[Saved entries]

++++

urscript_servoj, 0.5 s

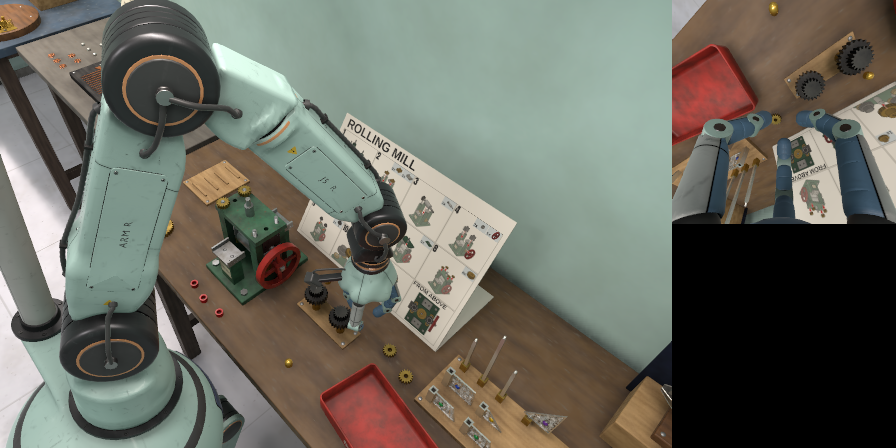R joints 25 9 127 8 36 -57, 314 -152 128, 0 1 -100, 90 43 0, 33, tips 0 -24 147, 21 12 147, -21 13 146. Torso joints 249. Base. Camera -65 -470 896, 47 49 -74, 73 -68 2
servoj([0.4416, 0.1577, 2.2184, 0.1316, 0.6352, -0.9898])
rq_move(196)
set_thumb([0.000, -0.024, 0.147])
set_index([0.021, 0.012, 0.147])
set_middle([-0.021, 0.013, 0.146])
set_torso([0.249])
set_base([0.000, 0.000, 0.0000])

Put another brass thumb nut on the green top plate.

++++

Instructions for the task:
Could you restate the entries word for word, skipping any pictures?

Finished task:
urscript_servoj, 0.5 s

R joints 25 9 127 8 36 -57, 314 -152 128, 0 1 -100, 90 43 0, 33, tips 0 -24 147, 21 12 147, -21 13 146. Torso joints 249. Base. Camera -65 -470 896, 47 49 -74, 73 -68 2
servoj([0.4416, 0.1577, 2.2184, 0.1316, 0.6352, -0.9898])
rq_move(196)
set_thumb([0.000, -0.024, 0.147])
set_index([0.021, 0.012, 0.147])
set_middle([-0.021, 0.013, 0.146])
set_torso([0.249])
set_base([0.000, 0.000, 0.0000])

Put another brass thumb nut on the green top plate.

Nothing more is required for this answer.